Wilk Bryan, Karol Lori A, Johnston Charles E, Colby Scott, Haideri Nasreen
Texas Scottish Rite Hospital for Children, Dallas, TX 75219, USA.
Spine (Phila Pa 1976). 2006 Feb 1;31(3):309-14. doi: 10.1097/01.brs.0000197168.11815.ec.
Movement analysis of spinal motion.
To compare spinal motion among females with normal spines, those with idiopathic scoliosis who had not had spinal fusion, and those who had undergone fusion for idiopathic scoliosis.
Previous reports have documented loss of spinal motion following fusion for idiopathic scoliosis in adolescents and adults. To our knowledge, comparison to control groups both with and without scoliosis that have not had spinal fusions has not been performed to date.

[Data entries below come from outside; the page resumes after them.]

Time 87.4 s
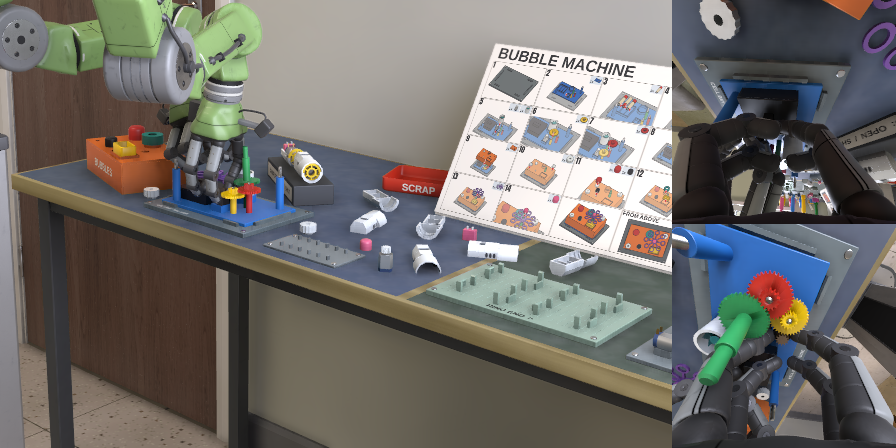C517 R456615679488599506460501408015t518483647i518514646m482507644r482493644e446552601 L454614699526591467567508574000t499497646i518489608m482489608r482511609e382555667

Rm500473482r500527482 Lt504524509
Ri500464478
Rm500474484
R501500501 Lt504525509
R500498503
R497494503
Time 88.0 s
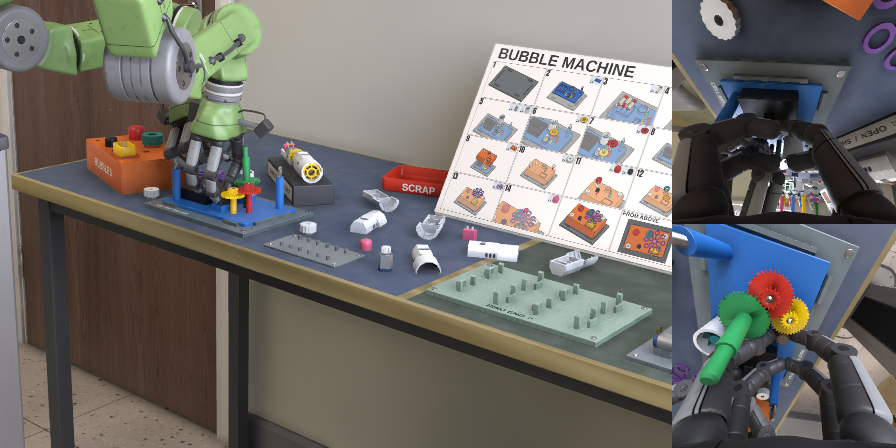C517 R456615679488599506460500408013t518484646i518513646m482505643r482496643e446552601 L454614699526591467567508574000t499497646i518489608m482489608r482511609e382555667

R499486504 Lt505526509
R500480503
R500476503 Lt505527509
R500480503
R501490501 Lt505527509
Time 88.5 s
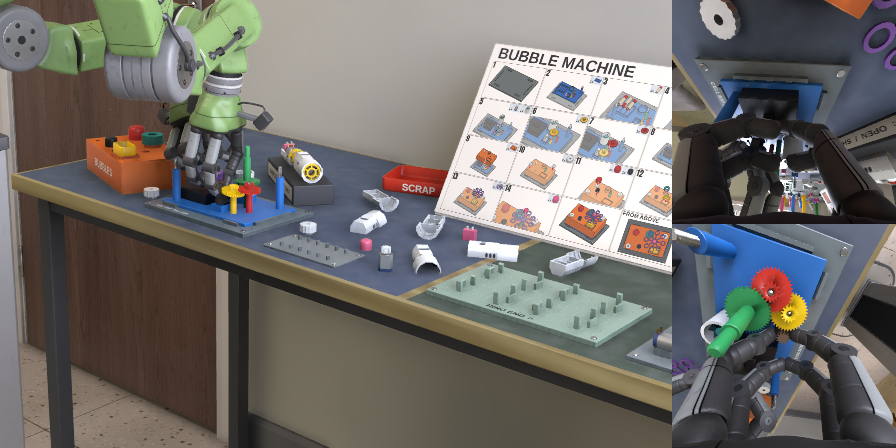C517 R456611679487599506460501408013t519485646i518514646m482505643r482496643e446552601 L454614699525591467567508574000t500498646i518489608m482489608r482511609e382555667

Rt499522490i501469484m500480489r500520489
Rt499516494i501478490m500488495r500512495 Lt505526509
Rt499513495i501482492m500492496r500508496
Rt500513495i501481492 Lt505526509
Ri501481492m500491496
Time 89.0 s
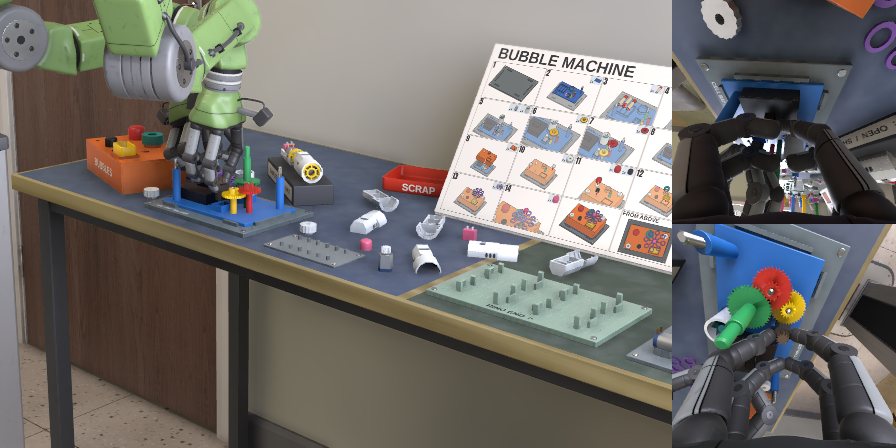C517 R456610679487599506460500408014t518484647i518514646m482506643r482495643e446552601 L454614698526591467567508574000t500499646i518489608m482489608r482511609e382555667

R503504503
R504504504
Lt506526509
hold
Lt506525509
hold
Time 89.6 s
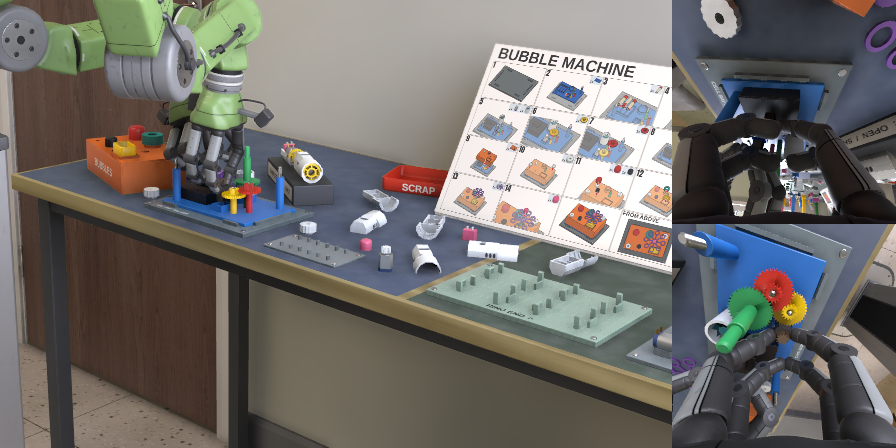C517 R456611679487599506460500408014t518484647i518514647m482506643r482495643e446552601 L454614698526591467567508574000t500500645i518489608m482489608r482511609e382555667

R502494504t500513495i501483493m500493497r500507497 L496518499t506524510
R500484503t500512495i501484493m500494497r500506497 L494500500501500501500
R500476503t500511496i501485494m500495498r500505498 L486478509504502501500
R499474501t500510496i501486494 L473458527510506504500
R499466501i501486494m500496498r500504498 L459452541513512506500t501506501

A total of 91 females between the ages of 15 and 28 years underwent computerized movement analysis. There were 34 fused patients, 32 unfused patients, and 25 healthy controls. The fused patients were divided into 3 groups: (1) 21 patients who had thoracic fusions that extended distally to T11, T12, or L1; (2) 6 patients with thoracic fusions ending at L2; and (3) 7 patients with thoracolumbar or lumbar fusions extending to L3 or L4. Marker triads were placed at C7-T1, T12-L1, and on the pelvis. Forward bend, extension, and left and right lateral bend were measured and divided into thoracic and lumbar motion.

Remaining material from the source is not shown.